Big Fear Is Iranian Oil Disruption

The renewed conflict pushed West Texas Intermediate crude to $72 per barrel by Friday, a 12% weekly gain and its strongest performance in years, as investors priced in rising supply risks.

Riding the wave of higher oil prices, the Energy Select Sector SPDR Fund outperformed the S&P 500 by 6% last week—its biggest weekly outperformance since September 2024 and the second largest since October 2022.

"Thus far, at least, Israel has not directly targeted Iran's oil supply, which appears to be unaffected," said Matthew Ryan, head of market strategy at Ebury, in an emailed comment.

"The big fear for investors is that an escalation will not only raise the risk of a prolonged conflict, but it could disrupt Iranian oil production."

The Goldman Sachs commodities team sees a rising geopolitical risk premium.

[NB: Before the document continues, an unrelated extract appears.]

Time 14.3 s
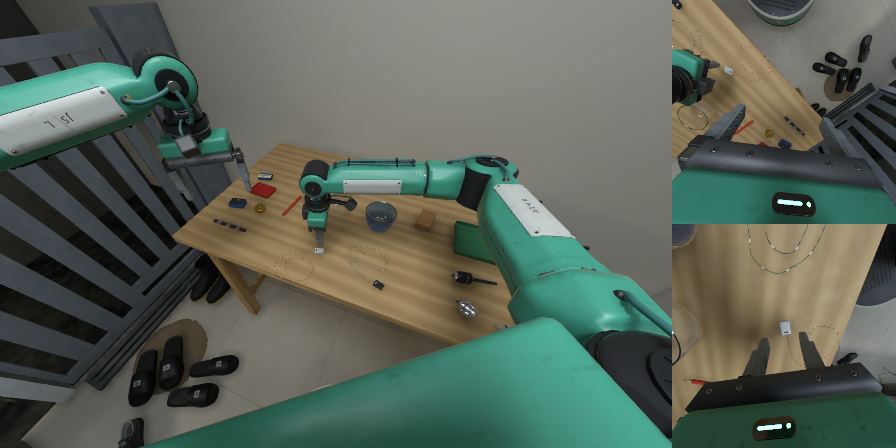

In one modeled scenario, they assume Iran's output drops by 1.75 million barrels per day over six months due to infrastructure damage, with core OPEC+ offsetting only half of that.

In such a case, Brent could peak just above $90 before falling back to the $60s in 2026 as Iranian supply recovers.

Yet, Goldman's Daan Struyven also warned of more extreme outcomes. If broader regional production or logistics—especially in the Strait of Hormuz, the narrow passage that carries nearly 20% of global oil—are impacted, prices could exceed $100 per barrel.

"In that extreme tail scenario, OPEC+ may be unable to deploy enough spare capacity," Struyven said, highlighting that the oil market remains vulnerable to sudden shocks, particularly through chokepoints like Hormuz.